Many developers use Zod to validate input data on the front end before sending it to the backend via a Server Action. While this is a good practice, it leaves your Server Actions —or essentially your API routes— still vulnerable to invalid data, allowing bad-actors to directly send any data they wish to the server side of your application.
Implementing (copying) the same Zod schema from your client component into your server action is a solution. However, as lazy developers, we do not want to repeat ourselves (keep it DRY!).
The Solution
The solution to this problem is to migrate the Zod schema, which validates user input, directly into your Server Action and ship all validation errors back to your Client Component. This results into your Server Action being fully secure, while still providing the capability to display appropriate input validation errors on the front-end based on the Zod results. This is exactly what next-server-action-validation solves.

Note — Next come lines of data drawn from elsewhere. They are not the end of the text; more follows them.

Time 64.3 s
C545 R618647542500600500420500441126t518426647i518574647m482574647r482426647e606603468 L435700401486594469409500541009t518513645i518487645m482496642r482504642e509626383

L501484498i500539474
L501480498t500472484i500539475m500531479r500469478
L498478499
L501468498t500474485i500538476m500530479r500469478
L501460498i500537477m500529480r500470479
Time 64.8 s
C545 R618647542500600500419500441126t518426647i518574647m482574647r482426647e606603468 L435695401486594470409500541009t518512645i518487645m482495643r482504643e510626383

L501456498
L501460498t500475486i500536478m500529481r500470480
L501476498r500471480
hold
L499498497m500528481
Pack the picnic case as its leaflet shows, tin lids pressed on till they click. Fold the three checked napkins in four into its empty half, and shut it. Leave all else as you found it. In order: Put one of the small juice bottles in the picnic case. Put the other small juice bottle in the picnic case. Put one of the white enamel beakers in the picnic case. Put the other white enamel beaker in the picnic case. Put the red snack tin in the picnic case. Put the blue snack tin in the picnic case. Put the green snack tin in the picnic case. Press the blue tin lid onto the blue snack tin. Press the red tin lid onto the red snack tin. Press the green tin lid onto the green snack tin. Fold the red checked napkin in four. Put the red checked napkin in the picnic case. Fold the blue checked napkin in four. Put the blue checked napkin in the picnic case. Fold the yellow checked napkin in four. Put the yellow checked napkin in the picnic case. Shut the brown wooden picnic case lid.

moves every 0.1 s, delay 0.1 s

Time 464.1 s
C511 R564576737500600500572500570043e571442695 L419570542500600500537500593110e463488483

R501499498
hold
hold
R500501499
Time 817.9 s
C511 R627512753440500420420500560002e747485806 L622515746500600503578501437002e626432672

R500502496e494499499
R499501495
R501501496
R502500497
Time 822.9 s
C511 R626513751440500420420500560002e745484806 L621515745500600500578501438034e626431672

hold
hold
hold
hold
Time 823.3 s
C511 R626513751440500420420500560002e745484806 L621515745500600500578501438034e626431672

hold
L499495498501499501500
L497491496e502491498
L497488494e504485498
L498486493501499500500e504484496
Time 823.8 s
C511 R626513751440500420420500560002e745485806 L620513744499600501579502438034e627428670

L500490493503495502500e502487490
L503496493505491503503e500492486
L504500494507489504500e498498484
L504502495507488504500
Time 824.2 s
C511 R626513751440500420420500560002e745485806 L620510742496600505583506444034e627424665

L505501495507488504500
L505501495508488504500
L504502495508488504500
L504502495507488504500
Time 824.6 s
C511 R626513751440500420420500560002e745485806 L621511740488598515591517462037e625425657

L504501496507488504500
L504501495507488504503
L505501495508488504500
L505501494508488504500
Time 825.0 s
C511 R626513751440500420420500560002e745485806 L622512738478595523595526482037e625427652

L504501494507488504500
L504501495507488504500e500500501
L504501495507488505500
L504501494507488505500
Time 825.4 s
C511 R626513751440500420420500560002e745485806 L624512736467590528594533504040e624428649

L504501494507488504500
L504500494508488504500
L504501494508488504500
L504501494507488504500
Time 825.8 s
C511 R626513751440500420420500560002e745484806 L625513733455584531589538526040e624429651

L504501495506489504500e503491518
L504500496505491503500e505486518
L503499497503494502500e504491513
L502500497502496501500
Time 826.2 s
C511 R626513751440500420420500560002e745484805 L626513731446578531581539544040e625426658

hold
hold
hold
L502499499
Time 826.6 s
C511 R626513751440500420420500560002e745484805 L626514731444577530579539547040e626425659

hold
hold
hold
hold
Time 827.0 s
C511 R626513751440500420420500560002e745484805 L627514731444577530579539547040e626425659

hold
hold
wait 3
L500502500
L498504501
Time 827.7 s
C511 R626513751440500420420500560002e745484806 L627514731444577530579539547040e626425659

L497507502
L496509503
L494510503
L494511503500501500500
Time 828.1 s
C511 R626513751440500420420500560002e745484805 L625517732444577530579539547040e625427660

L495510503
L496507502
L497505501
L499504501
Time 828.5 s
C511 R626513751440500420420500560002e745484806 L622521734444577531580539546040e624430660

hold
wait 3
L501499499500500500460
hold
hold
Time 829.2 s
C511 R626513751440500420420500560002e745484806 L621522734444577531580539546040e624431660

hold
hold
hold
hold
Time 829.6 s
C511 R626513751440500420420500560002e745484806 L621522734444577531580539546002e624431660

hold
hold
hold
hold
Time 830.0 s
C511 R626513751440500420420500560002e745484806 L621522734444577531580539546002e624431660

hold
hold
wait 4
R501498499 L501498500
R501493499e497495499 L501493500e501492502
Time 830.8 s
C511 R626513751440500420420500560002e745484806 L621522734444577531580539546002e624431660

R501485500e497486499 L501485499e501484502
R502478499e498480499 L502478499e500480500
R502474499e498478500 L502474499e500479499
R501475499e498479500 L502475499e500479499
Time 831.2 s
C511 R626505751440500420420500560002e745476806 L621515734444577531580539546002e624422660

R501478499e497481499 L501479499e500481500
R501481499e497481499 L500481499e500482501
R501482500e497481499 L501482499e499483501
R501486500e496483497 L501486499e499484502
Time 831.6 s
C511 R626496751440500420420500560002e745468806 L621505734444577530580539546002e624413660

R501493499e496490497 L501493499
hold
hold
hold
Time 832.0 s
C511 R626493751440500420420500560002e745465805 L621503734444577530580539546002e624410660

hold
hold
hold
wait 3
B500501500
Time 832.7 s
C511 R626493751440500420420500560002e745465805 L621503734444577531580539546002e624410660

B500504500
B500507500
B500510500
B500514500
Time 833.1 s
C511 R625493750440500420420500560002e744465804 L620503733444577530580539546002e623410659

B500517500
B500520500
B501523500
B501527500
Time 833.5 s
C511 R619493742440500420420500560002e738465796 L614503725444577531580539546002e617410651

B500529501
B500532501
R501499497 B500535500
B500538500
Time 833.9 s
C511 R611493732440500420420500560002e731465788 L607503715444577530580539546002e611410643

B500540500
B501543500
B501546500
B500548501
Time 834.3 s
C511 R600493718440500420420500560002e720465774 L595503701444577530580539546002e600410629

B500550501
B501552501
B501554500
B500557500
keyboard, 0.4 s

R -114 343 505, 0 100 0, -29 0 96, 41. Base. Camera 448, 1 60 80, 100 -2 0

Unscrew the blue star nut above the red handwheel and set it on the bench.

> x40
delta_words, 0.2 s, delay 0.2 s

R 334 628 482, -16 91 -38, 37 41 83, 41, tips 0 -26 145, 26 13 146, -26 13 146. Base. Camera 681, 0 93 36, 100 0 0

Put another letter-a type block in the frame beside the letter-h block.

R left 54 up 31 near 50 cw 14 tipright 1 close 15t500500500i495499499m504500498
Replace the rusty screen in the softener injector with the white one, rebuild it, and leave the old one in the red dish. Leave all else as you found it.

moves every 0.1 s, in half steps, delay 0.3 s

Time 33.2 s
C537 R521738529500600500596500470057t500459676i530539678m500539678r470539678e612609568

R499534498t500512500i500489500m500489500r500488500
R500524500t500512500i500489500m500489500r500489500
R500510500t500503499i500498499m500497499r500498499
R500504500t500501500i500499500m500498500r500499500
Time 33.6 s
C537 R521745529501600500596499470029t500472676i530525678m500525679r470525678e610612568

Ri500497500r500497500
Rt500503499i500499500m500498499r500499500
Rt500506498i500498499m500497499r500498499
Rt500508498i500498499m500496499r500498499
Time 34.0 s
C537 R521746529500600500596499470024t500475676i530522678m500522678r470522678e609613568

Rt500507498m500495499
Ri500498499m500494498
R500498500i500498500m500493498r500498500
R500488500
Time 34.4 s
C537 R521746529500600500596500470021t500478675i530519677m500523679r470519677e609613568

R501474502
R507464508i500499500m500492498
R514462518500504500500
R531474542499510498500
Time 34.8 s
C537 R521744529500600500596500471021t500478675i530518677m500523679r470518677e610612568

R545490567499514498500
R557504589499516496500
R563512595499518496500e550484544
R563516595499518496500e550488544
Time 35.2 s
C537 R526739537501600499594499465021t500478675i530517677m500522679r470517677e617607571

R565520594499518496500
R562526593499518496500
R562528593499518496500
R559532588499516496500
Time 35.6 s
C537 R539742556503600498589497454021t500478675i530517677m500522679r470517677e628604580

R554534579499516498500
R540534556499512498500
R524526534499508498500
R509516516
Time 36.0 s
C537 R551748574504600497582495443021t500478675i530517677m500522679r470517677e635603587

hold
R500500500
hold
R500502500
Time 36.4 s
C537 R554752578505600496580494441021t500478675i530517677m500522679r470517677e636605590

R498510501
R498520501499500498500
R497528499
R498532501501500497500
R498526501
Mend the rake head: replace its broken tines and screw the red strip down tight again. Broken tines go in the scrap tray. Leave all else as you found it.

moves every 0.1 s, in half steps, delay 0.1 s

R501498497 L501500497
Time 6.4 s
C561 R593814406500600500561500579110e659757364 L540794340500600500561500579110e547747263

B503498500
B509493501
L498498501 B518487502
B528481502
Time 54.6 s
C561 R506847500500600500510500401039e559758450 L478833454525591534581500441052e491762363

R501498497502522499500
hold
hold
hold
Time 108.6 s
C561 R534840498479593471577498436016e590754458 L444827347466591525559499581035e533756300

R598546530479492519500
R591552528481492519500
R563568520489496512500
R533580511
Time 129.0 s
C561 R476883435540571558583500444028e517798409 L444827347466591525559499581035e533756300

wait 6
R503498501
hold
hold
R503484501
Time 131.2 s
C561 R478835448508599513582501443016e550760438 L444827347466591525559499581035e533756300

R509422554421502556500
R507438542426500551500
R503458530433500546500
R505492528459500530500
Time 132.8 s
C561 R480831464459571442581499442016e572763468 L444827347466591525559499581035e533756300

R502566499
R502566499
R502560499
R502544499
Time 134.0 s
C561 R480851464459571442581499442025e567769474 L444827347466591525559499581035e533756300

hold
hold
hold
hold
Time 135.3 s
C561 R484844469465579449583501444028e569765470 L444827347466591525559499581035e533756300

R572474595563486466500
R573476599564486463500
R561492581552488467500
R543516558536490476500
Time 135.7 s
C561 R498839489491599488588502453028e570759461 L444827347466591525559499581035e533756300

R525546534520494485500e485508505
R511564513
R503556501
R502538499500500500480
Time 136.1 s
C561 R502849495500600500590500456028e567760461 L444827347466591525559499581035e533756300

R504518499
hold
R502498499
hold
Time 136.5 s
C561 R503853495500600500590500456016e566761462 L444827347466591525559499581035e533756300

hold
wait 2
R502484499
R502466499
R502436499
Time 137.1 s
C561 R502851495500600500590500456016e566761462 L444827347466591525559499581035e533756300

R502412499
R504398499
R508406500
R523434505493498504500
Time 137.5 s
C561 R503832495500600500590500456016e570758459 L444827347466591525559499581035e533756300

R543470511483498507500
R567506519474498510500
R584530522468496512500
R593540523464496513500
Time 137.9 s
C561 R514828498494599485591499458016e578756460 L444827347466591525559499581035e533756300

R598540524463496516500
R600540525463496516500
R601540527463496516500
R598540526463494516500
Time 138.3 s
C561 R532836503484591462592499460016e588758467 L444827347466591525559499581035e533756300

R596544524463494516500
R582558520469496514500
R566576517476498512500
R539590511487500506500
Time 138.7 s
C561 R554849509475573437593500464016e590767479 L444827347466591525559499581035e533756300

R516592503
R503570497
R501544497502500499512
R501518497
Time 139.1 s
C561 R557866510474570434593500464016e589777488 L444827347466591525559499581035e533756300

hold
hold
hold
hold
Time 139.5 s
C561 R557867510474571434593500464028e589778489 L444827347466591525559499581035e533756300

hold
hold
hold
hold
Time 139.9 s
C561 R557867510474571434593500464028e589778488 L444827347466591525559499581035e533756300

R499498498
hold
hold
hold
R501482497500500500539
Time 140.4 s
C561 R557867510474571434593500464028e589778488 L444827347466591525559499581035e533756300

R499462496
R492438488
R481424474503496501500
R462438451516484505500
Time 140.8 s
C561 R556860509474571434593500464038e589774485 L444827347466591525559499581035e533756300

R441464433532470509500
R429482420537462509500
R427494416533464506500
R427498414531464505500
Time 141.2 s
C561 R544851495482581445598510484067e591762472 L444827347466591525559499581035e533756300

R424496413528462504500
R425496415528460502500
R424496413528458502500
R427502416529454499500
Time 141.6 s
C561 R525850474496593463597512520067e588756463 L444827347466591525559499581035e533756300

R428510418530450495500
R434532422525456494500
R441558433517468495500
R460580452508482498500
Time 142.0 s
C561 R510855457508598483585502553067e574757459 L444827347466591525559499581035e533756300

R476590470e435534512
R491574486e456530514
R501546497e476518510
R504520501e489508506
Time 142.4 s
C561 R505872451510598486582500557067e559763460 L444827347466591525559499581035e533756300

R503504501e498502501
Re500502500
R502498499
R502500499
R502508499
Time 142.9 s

Implementing next-server-action-validation
So how do you use next-server-action-validation? It's quite simple.
Installation
npm install next-server-action-validation zod
Usage
As mentioned, we use Zod for the runtime validation of data that that gets passed into our Server Actions. This package provides a function called withValidation which wraps your Server Action and validates the data passed into it.
Step 1: Protect your Server Action
To protect your server action it needs to be wrapped in the withValidation function together with a Zod.js validation schema.
// server-action.ts
'use server';
import { withValidation } from 'next-server-action-validation';
import * as z from 'zod';
// 1. Create the Validation Schema
const myServerActionSchema = z.object({
name: z.string().min(4)
});
// 2. Wrap your server action in the `withValidation` function
export const myServerAction = withValidation(
myServerActionSchema,
async (data: z.infer<typeof myServerActionSchema>) => {
console.log(data); // Data is fully typesafe
return true;
}
);Step 2: Use your Server Action
To use your server action and check for validation errors we can simply call our action and pass its result into the isValidationError function. If this function resolves to be truthy the validation failed. From now on the type of our result is a ValidationError which holds all validation errors.
// page.tsx
'use client';
import { useState } from 'react';
import { isValidationError } from 'next-server-action-validation';
import { myServerAction } from '@/app/page.actions';
export default function Home() {
const [myString, setMyString] = useState('');
async function handleSave() {
// 1. Call your server action as normal
const result = await myServerAction({ name: myString });
// 2. Check for validation errors
if (isValidationError(result)) {
// The type of result.errors is an array of `ZodIssues`
// which we can use to display proper error messages
console.log(result.errors);
// 3. Return out of the function
return;
}
// 4. Proceed as normal
console.log('We passed correct data!');
}
return (
<main>
<Input onChange={(e) => setMyString(e.target.value)} />
<Button onClick={handleSave}>Save</Button>
</main>
);
}Conclusion
In conclusion, next-server-action-validation bridges a crucial gap in Next.js Server Actions by securely integrating Zod schema validation directly into server-side processing. This approach not only fortifies your Server Actions against invalid data but also maintains the ease of displaying validation errors on the client side.
By using this package, you can enhance your Next.js applications' security without sacrificing development speed or violating the DRY principle. It's a step forward in making full-stack development with Next.js more robust and efficient.